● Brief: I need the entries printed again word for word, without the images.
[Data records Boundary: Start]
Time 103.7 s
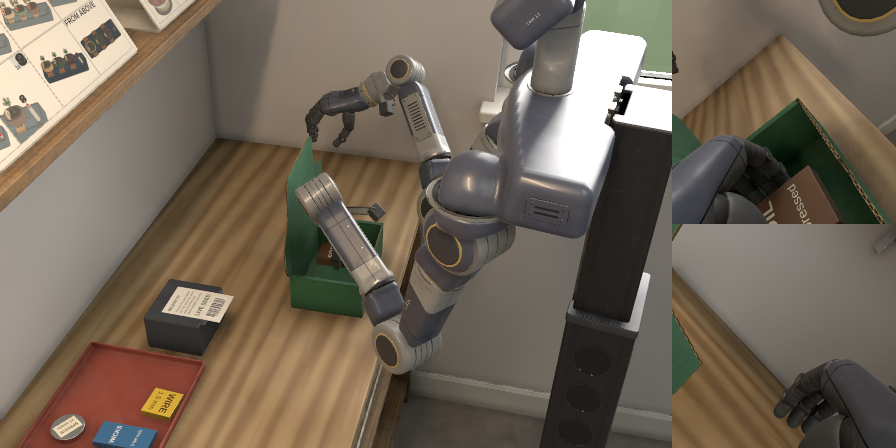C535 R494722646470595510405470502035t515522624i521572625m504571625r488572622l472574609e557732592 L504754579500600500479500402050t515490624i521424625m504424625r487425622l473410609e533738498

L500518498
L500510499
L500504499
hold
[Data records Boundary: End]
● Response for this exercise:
Time 103.7 s
C535 R494722646470595510405470502035t515522624i521572625m504571625r488572622l472574609e557732592 L504754579500600500479500402050t515490624i521424625m504424625r487425622l473410609e533738498

L500518498
L500510499
L500504499
hold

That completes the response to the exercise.